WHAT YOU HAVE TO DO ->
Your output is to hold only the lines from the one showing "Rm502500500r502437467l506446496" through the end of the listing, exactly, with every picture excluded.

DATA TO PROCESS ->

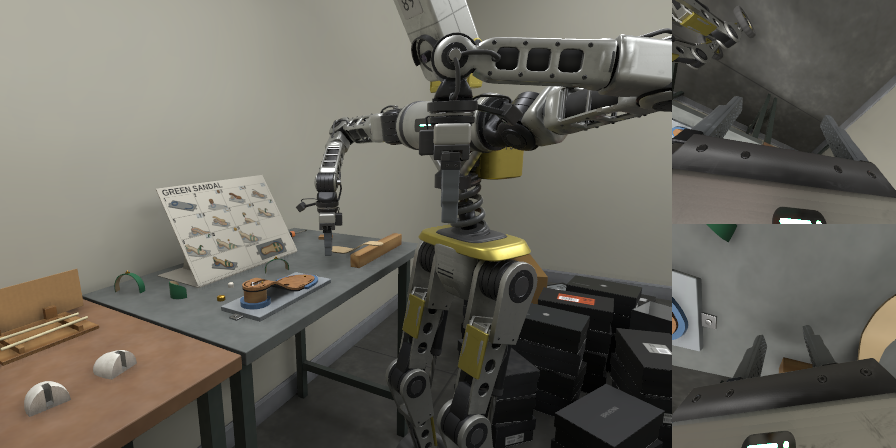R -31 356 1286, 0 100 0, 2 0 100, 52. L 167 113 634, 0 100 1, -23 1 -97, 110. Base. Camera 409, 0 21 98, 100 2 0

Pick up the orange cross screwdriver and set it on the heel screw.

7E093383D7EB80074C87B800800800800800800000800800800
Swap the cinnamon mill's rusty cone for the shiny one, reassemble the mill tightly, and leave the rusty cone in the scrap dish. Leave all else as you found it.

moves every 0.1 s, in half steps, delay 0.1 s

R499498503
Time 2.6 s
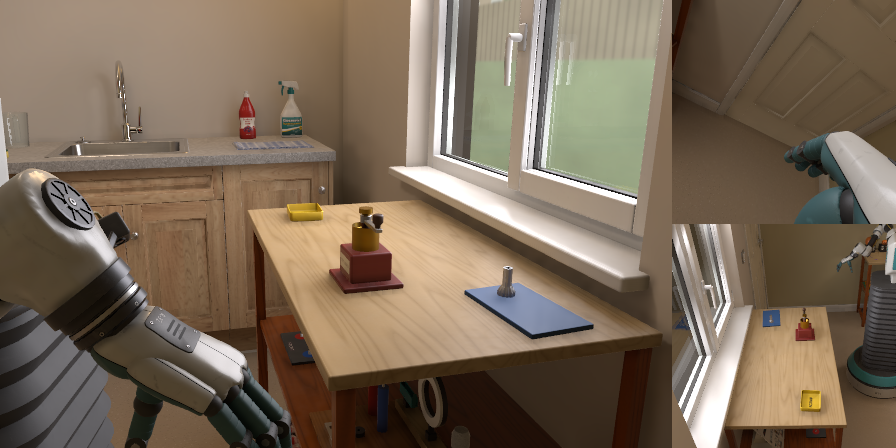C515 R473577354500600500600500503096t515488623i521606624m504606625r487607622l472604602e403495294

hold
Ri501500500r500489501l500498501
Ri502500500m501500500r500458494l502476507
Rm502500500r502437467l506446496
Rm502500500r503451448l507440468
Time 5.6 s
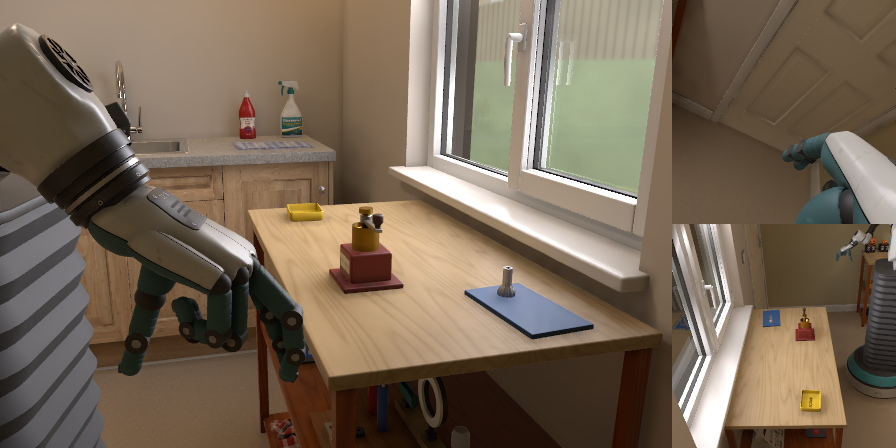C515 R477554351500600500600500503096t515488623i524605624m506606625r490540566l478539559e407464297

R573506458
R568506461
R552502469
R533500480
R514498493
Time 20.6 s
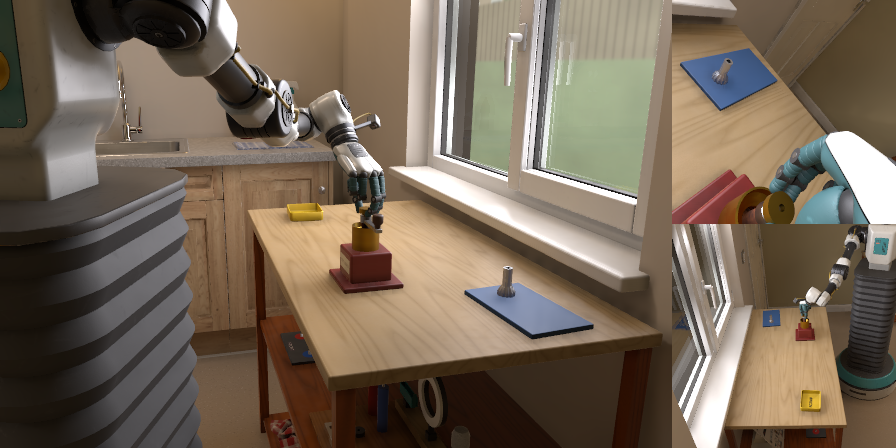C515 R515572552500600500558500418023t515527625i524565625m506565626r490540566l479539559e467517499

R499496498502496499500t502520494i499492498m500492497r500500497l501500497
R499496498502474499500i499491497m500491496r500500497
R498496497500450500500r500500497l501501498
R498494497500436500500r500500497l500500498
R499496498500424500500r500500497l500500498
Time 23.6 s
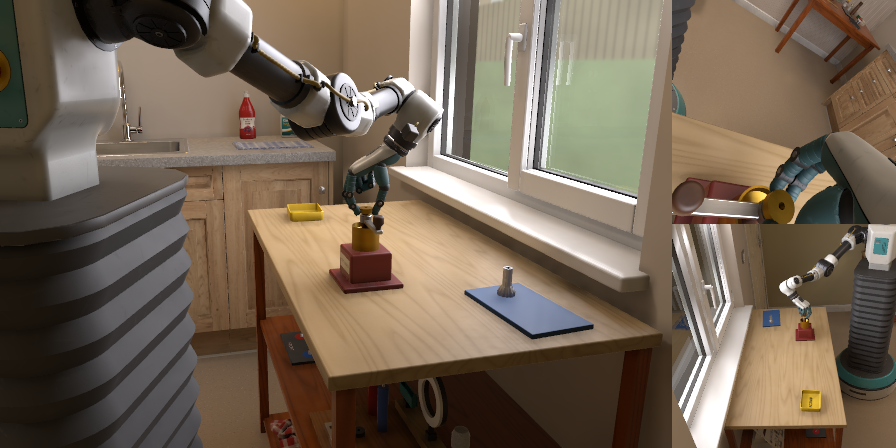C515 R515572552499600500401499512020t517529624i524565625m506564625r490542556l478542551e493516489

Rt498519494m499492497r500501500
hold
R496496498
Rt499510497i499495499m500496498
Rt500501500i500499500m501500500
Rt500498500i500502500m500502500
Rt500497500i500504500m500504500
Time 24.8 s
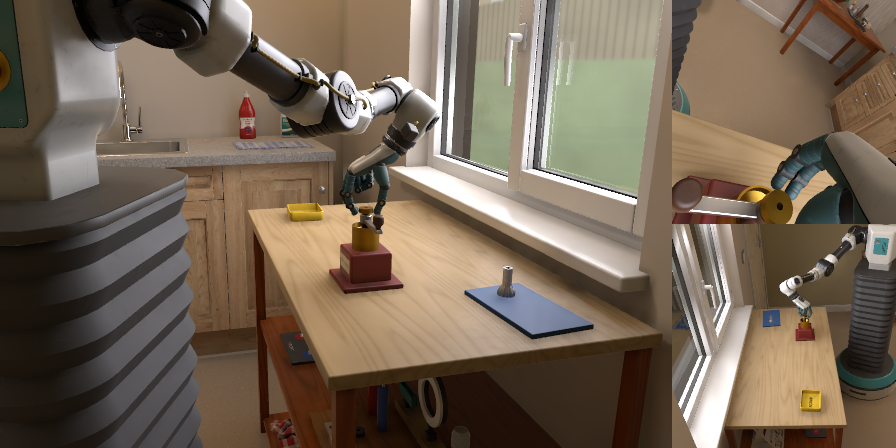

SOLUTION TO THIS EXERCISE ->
Rm502500500r502437467l506446496
Rm502500500r503451448l507440468
Time 5.6 s
C515 R477554351500600500600500503096t515488623i524605624m506606625r490540566l478539559e407464297

R573506458
R568506461
R552502469
R533500480
R514498493
Time 20.6 s
C515 R515572552500600500558500418023t515527625i524565625m506565626r490540566l479539559e467517499

R499496498502496499500t502520494i499492498m500492497r500500497l501500497
R499496498502474499500i499491497m500491496r500500497
R498496497500450500500r500500497l501501498
R498494497500436500500r500500497l500500498
R499496498500424500500r500500497l500500498
Time 23.6 s
C515 R515572552499600500401499512020t517529624i524565625m506564625r490542556l478542551e493516489

Rt498519494m499492497r500501500
hold
R496496498
Rt499510497i499495499m500496498
Rt500501500i500499500m501500500
Rt500498500i500502500m500502500
Rt500497500i500504500m500504500
Time 24.8 s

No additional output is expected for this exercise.